Even though Sakhalin Island is one of the largest islands in the world, it only had
a few thousand people living on it when Russian colonization began in the nineteenth
century. A couple of thousand Ghilaks were hunting in the north, and a few hundred
Oroks led a nomadic life in the mountains. The largest race on Sakhalin Island was
the Ainu—a bearded people who also settled in the Kuril Islands.
The Ainu were scattered in a handful of southern settlements. They served a few
Japanese merchants who supplied them with corn, salt, and other necessities. In
exchange, the merchants took all the fish the Ainu could catch in the bays and river
mouths. The Ainu were left with just enough to survive. This servitude was typical
under both Chinese and Japanese domination.
Russians became a permanent part of Sakhalin Island population in the middle of
the nineteenth century. Russia established a military outpost while the Japanese built
fishing and trading villages. The two countries negotiated a treaty that gave Russia
the northern Kuril Islands and Japan the southern Kuril Islands. But the treaty did not
settle the issue of ownership of Sakhalin Island.

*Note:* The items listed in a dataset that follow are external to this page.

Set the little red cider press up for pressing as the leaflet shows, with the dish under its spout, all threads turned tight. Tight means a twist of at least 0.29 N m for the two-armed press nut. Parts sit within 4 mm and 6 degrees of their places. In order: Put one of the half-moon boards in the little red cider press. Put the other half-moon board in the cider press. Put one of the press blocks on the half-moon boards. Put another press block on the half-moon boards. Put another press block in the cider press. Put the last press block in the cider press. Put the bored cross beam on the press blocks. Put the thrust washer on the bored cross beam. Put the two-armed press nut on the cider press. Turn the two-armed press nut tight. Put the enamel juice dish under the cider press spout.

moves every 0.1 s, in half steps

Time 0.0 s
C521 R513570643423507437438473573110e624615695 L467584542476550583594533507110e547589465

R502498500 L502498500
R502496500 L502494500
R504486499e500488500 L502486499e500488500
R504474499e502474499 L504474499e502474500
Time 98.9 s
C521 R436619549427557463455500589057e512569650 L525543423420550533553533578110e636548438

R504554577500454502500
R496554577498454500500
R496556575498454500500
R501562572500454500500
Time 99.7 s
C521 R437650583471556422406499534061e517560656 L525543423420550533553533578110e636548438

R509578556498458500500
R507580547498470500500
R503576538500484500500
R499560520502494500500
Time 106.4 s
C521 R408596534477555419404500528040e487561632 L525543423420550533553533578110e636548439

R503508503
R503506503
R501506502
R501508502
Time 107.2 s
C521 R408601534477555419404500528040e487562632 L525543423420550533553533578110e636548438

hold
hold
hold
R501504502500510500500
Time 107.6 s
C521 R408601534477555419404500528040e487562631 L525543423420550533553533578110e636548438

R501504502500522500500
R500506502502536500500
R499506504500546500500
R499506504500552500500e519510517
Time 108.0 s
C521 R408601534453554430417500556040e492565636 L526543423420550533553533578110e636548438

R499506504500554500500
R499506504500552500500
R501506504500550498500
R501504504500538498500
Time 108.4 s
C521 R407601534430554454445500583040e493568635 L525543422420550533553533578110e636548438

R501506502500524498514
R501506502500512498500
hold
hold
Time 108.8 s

The Russian explorer G.I. Nevelskoy explored the eastern coast of Sakhalin Island
and the Amur Firth in 1849. The Amur Firth is a navigable strait between Sakhalin
Island and the Russian mainland. It is adjacent to the northern waters of the Tatar
Strait and was already well known to the Chinese and Japanese.
Russia attempted to consolidate its hold on Sakhalin Island by building military
posts and settlements. The early Russian settlers were either soldiers or exiles. The
first exiles were convicts sent to a penal colony in 1858. The Russian government
declared Sakhalin Island a place of penal servitude and exile in 1869. By the end of
the nineteenth century, Sakhalin Island had become home for many settlements of
Russian convicts that had served their sentences and migrants that had volunteered to
settle on Sakhalin Island.
Some were shipped two thousand miles down the Amur River from the Kara gold
mine. Those from Russia had to travel forty‐seven hundred miles to reach the eastern
mouth of the Amur. Most of the survivors of the journey suffered from scurvy. The
mortality rate in the first few years of colonization was ten percent. Conditions were
so bad that it caused a scandal in the press and the route was changed.
Settlers were sent to Odessa and through the Suez Canal. Even that route was
risky since travelers were exposed to disease like smallpox.
Americans began their expansion into the Far East in the 1840s and 1850s. The
US government sought to negotiate a treaty with the Japanese and failed. As a result,
an American military expedition was sent to Japan. This prompted the Russian
government to increase its military presence in southern Sakhalin Island.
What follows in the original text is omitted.